The first instalment of 2022 and the first in quite some time brings the conversation to Iván Muela, the multi-instrumentalist, sound artist and composer based in London. Iván’s most recent album, ‘Monologues’ (RTR049) opened the new year for the label, featuring five tracks of generative composition, layered synths, tape loops, and effects pedal processing. Iván is also an accomplished performer, taking to stages throughout the UK and further afield in Europe, with a focus on improvisation, chance, and the momentary.
In this feature, Iván discusses his early introductions to ambient and experimental music, composition as a therapeutic process, creative limitations, and the cassette as a democratic medium. There’s also a selection of listening recommendations provided, covering looping soundscapes, drones, and free improvisation.
How did you first get introduced to ambient/drone/experimental music?
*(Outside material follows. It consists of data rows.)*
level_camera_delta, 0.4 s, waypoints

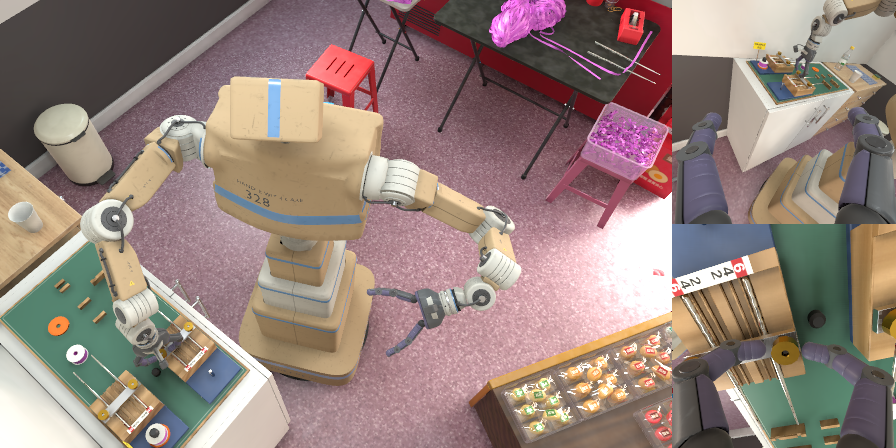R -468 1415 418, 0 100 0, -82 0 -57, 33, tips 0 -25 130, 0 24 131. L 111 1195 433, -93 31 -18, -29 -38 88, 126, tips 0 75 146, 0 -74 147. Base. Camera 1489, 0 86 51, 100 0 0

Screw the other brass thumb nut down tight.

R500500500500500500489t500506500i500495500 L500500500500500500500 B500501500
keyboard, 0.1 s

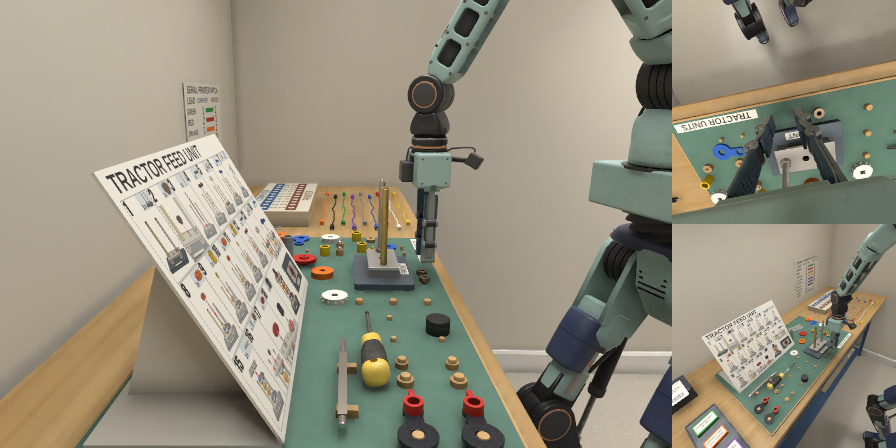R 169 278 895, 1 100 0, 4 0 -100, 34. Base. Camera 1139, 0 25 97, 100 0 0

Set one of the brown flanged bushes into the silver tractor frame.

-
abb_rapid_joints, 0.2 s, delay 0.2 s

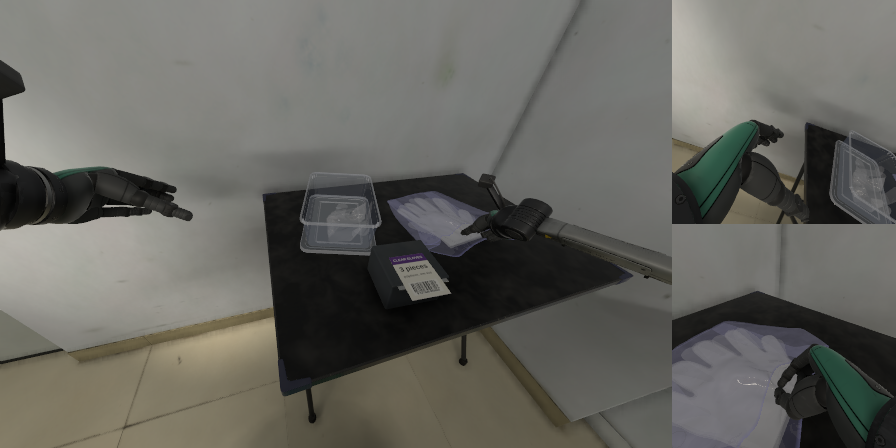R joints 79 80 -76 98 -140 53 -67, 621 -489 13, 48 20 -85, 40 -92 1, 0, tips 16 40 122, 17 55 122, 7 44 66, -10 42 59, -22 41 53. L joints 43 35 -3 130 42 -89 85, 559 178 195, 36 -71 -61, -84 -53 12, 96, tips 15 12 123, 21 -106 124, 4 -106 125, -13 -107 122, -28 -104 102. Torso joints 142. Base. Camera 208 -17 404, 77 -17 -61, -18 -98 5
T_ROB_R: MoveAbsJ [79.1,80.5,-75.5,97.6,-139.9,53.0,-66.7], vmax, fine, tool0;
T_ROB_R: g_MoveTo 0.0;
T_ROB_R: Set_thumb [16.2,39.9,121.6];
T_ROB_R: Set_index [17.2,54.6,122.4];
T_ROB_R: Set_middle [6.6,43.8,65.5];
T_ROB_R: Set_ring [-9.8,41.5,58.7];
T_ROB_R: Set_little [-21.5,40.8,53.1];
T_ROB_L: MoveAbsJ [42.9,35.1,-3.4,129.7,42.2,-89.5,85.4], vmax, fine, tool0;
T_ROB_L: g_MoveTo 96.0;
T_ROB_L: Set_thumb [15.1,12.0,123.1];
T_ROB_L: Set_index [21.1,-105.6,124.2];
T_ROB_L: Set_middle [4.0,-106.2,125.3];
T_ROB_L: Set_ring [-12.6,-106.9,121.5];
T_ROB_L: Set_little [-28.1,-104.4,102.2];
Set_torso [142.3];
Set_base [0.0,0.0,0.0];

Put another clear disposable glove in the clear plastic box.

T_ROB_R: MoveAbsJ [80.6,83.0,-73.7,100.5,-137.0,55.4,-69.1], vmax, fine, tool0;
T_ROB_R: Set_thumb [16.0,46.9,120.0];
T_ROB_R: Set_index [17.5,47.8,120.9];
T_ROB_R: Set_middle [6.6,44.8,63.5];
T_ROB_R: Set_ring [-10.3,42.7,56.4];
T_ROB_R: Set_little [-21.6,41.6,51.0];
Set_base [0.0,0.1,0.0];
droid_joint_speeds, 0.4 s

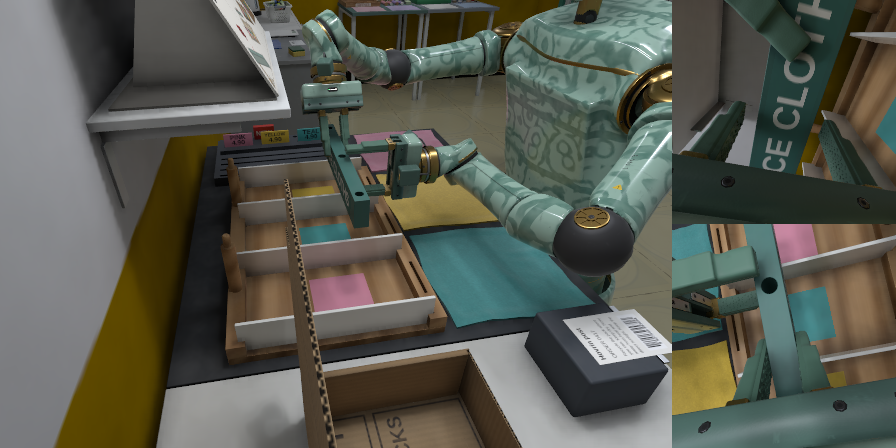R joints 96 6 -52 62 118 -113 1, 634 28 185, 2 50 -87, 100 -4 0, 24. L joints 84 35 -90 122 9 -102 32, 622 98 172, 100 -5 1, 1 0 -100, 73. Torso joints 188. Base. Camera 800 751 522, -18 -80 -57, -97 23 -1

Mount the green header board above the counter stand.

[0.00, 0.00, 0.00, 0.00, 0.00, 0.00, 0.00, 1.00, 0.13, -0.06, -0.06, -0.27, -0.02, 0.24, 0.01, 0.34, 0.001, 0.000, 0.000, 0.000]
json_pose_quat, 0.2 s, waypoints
I think my curiosity for this kind of music has always been there. When I discovered shoegaze in my teens it blew my mind. I had been playing piano since I was a child and I picked up a guitar at 13, but those layered walls of sound were something that I hadn’t heard before and I connected with it very quickly and very strongly. I guess I’ve always found words limiting, so textural music has always appealed to me for its ability to convey a message that is extremely abstract and open so it can be interpreted in very different ways. I would say my first ambient discovery was Rafael Anton Irisarri’s ‘The Shameless Years’. I remember being hit by a wave of emotions and feeling fascinated by how he was creating something so big out of repeating short loops.
What inspires you to create a new body of work?
I would lie if I said that I start with an idea or emotion in mind. The concept usually takes shape during the writing process, as I start reacting to the ideas that turn up, and then reacting to my own reactions. Often, it’s only when I’ve finished a piece that I start analysing it and understanding where it came from or why I did it in a certain way. It can be very therapeutic and very cathartic.
Overall, when I’m working on ambient or experimental music, I think it often comes from a place of trying to offset some anger or anxiety. It can also be an exercise to force myself to sit still and focus on small soundscape changes, so that my head can stop wandering around and be more present.
How do you approach working on a new release?
I get easily overwhelmed by the infinity of tools and options available to make music, so I normally have to restrict myself to some kind of system. This could be using only one particular piece of gear or effect chain, being restricted to one particular scale or working in a limited time frame. My EP ‘Five Questions’ was written entirely by playing piano in the dark just before drifting off to sleep. ‘How Much Left Gone’ came from the idea of trying to tell a story reducing the harmonic content to the minimum – or sometimes not having notes at all, only the noise coming from the equipment itself.
I like to create a system that I’m not fully in control of. So, it generates musical ideas that then I react to, and then slowly the music starts taking shape. I really enjoy approaching composition as a conversation between me and – I don’t know, chaos?
Can you tell us about your favourite new release from the last 12 months?
It’s hard to pick one, there have been a few albums that I have really enjoyed recently. I love Spirit Was’ debut album ‘Heaven’s Just a Cloud’. It feels like a hand-painted film, painted on a complex and beautiful canvas, and I like how it mixes seamlessly tender melodies with heavy textures from doom and folk.
I also love Trio Ramberget’s ‘24 Ways Vol. 1’. They’re such a precious band and I can’t wait to hear the other two albums of this trilogy.
As RTR is a tape label, we have to ask: What attracts you to the cassette medium?
Many reasons. It’s relatively cheap, which makes it quite democratic – any label or artist can afford to make a short run of cassettes and sell it online these days. It’s also relatively fast to manufacture too, which helps create a continuity between creation and distribution. I think this immediacy is crucial to some kinds of music in order to capture a message and pass it on to the listener while it’s still vivid. Cassettes are also a pretty medium to collect, especially as you start playing with different colours and materials. As a 90’s kid, it still brings me nostalgia from my early days of finding music.